The water is so transparent that the bottom can easily be discerned at the depth of twenty-five or thirty feet. Paddling over it, you may see, many feet beneath the surface, the schools of perch and shiners, perhaps only an inch long, yet the former easily distinguished by their transverse bars, and you think that they must be ascetic fish that find a subsistence there. Once, in the winter, many years ago, when I had been cutting holes through the ice in order to catch pickerel, as I stepped ashore I tossed my axe back on to the ice, but, as if some evil genius had directed it, it slid four or five rods directly into one of the holes, where the water was twenty-five feet deep. Out of curiosity, I lay down on the ice and looked through the hole, until I saw the axe a little on one side, standing on its head, with its helve erect and gently swaying to and fro with the pulse of the pond; and there it might have stood erect and swaying till in the course of time the handle rotted off, if I had not disturbed it. Making another hole directly over it with an ice chisel which I had, and cutting down the longest birch which I could find in the neighborhood with my knife, I made a slip-noose, which I attached to its end, and, letting it down carefully, passed it over the knob of the handle, and drew it by a line along the birch, and so pulled the axe out again.

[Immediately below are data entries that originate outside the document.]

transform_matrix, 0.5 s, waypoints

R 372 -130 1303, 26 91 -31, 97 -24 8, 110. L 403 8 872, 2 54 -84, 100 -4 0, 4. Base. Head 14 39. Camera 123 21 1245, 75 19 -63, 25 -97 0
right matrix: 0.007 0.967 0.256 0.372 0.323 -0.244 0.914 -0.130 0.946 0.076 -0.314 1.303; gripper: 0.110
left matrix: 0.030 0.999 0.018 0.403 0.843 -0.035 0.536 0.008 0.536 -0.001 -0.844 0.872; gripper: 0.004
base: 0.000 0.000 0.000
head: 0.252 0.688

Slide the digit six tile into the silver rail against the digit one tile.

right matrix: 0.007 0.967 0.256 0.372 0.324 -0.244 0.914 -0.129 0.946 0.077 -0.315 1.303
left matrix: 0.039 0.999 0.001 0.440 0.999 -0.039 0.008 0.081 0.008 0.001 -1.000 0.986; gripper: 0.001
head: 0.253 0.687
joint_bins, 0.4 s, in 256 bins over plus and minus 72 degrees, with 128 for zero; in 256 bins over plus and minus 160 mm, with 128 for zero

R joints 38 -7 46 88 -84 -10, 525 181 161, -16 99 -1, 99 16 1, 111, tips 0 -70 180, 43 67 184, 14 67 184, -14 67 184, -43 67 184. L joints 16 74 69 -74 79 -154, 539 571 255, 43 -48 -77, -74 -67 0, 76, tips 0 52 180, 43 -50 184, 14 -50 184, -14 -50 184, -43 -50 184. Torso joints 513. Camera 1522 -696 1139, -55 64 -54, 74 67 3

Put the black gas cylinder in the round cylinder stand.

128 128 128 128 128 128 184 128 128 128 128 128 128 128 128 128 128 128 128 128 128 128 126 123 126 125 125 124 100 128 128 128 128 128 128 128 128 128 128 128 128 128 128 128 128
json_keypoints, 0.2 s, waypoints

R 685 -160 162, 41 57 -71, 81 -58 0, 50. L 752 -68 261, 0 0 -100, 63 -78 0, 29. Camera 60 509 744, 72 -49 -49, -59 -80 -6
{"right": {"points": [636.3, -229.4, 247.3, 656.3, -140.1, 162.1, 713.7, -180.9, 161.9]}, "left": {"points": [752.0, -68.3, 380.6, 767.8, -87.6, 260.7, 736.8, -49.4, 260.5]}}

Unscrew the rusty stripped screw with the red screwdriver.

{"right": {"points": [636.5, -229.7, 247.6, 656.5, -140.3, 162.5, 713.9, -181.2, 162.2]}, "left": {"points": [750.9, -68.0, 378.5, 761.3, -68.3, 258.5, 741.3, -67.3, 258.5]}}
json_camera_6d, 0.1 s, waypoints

The shore is composed of a belt of smooth rounded white stones like paving-stones, excepting one or two short sand beaches, and is so steep that in many places a single leap will carry you into water over your head; and were it not for its remarkable transparency, that would be the last to be seen of its bottom till it rose on the opposite side. Some think it is bottomless. It is nowhere muddy, and a casual observer would say that there were no weeds at all in it; and of noticeable plants, except in the little meadows recently overflowed, which do not properly belong to it, a closer scrutiny does not detect a flag nor a bulrush, nor even a lily, yellow or white, but only a few small heart-leaves and potamogetons, and perhaps a water-target or two; all which however a bather might not perceive; and these plants are clean and bright like the element they grow in. The stones extend a rod or two into the water, and then the bottom is pure sand, except in the deepest parts, where there is usually a little sediment, probably from the decay of the leaves which have been wafted on to it so many successive falls, and a bright green weed is brought up on anchors even in midwinter.

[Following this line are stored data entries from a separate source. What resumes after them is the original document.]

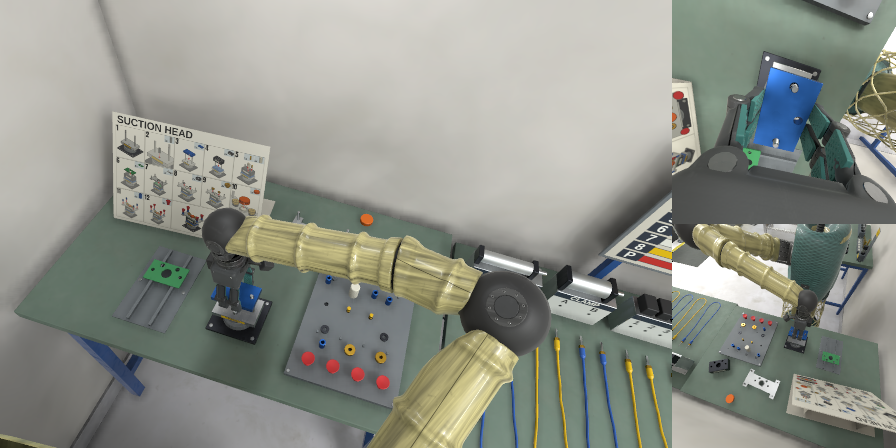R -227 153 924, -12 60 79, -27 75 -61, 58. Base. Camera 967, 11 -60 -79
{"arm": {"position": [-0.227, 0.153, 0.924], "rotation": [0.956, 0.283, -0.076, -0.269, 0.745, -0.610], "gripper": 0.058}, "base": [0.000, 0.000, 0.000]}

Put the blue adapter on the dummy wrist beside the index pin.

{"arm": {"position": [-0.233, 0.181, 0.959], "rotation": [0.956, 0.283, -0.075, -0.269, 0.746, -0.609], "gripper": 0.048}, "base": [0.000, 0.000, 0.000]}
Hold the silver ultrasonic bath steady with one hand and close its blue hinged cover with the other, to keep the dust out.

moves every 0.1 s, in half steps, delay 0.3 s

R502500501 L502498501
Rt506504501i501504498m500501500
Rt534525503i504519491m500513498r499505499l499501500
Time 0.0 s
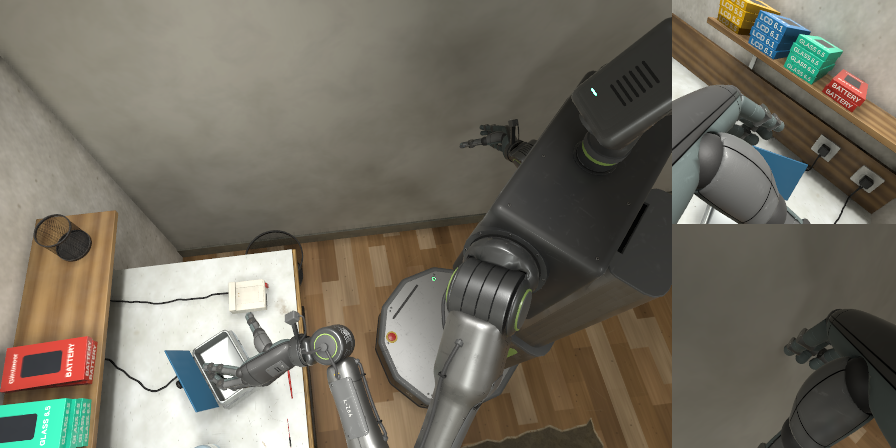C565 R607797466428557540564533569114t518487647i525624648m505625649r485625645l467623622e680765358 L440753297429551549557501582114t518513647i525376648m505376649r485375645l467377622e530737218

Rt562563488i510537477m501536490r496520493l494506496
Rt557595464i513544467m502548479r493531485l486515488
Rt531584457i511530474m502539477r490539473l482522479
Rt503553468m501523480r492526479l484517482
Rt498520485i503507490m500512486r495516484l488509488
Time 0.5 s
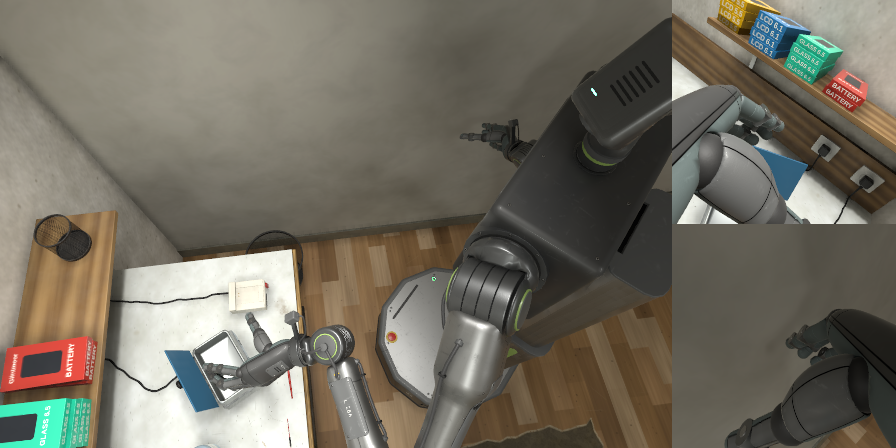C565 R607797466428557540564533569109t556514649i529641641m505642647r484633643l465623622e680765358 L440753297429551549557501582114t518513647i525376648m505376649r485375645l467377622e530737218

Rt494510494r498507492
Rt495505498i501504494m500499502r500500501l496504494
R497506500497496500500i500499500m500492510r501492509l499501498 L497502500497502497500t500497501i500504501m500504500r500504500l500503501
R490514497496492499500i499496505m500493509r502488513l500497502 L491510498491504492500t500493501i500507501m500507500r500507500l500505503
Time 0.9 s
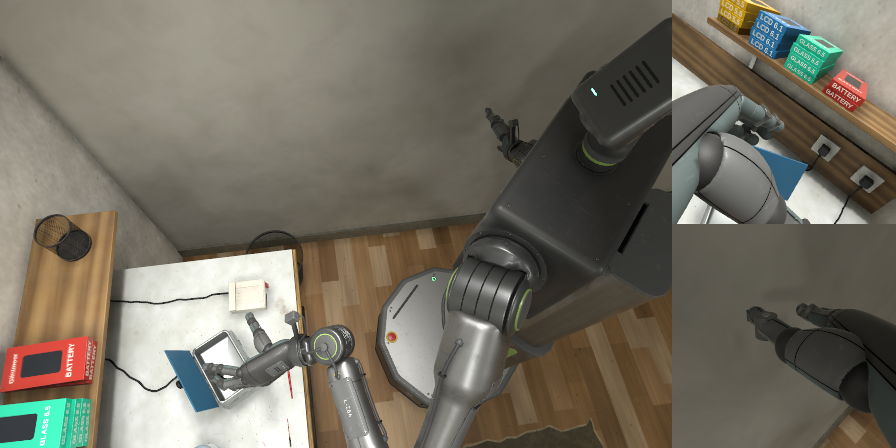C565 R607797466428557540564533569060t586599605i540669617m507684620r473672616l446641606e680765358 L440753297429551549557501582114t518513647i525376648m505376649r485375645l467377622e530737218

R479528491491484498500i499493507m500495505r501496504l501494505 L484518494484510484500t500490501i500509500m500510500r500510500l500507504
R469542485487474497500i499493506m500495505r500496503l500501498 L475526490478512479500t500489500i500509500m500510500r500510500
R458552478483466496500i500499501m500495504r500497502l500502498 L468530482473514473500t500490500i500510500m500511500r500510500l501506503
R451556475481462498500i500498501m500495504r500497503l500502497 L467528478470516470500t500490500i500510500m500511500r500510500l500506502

We have one other pond just like this, White Pond, in Nine Acre Corner, about two and a half miles westerly; but, though I am acquainted with most of the ponds within a dozen miles of this centre I do not know a third of this pure and well-like character. Successive nations perchance have drank at, admired, and fathomed it, and passed away, and still its water is green and pellucid as ever. Not an intermitting spring! Perhaps on that spring morning when Adam and Eve were driven out of Eden Walden Pond was already in existence, and even then breaking up in a gentle spring rain accompanied with mist and a southerly wind, and covered with myriads of ducks and geese, which had not heard of the fall, when still such pure lakes sufficed them. Even then it had commenced to rise and fall, and had clarified its waters and colored them of the hue they now wear, and obtained a patent of Heaven to be the only Walden Pond in the world and distiller of celestial dews. Who knows in how many unremembered nations' literatures this has been the Castalian Fountain? or what nymphs presided over it in the Golden Age? It is a gem of the first water which Concord wears in her coronet.

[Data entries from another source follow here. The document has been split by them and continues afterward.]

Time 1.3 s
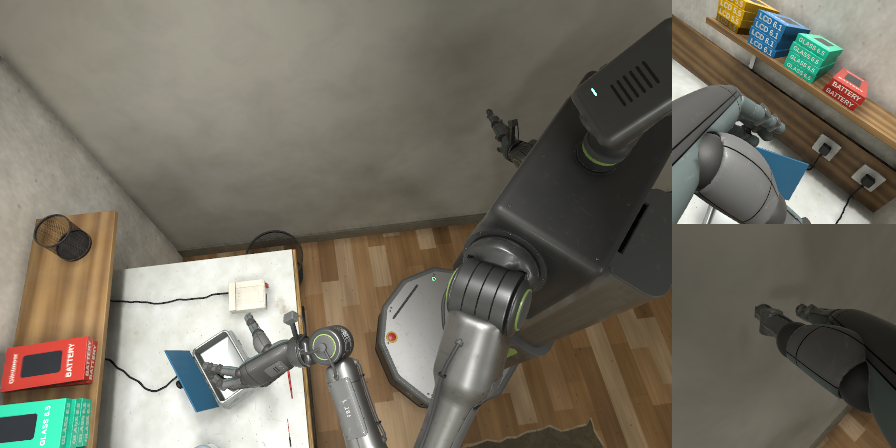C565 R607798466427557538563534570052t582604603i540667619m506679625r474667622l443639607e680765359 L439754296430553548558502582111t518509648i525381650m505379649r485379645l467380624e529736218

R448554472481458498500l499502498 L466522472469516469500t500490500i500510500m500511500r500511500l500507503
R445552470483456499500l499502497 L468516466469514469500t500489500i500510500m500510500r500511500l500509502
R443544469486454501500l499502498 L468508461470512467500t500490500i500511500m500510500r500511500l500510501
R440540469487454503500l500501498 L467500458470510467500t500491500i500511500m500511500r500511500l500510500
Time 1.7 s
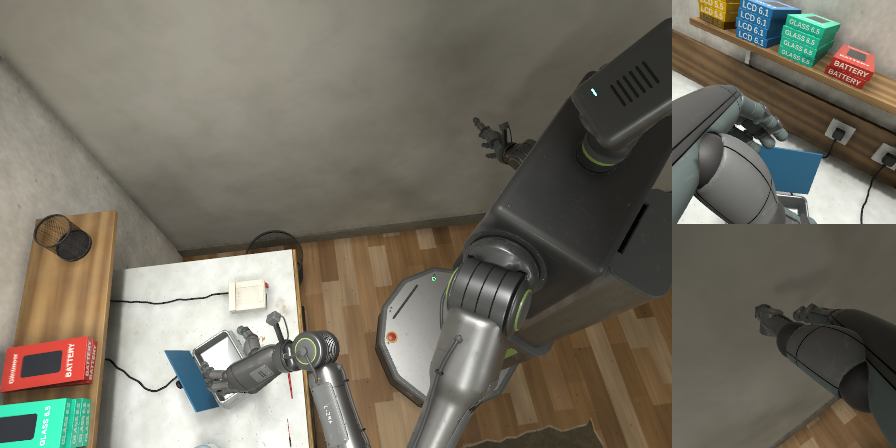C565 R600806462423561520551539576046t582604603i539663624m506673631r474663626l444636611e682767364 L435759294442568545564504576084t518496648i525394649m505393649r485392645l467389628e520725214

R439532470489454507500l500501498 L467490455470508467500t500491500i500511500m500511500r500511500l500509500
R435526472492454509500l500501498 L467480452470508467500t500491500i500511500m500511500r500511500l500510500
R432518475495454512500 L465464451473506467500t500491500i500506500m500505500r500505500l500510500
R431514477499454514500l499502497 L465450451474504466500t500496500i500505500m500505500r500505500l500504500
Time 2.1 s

Yet perchance the first who came to this well have left some trace of their footsteps. I have been surprised to detect encircling the pond, even where a thick wood has just been cut down on the shore, a narrow shelf-like path in the steep hillside, alternately rising and falling, approaching and receding from the water's edge, as old probably as the race of man here, worn by the feet of aboriginal hunters, and still from time to time unwittingly trodden by the present occupants of the land. This is particularly distinct to one standing on the middle of the pond in winter, just after a light snow has fallen, appearing as a clear undulating white line, unobscured by weeds and twigs, and very obvious a quarter of a mile off in many places where in summer it is hardly distinguishable close at hand. The snow reprints it, as it were, in clear white type alto-relievo. The ornamented grounds of villas which will one day be built here may still preserve some trace of this.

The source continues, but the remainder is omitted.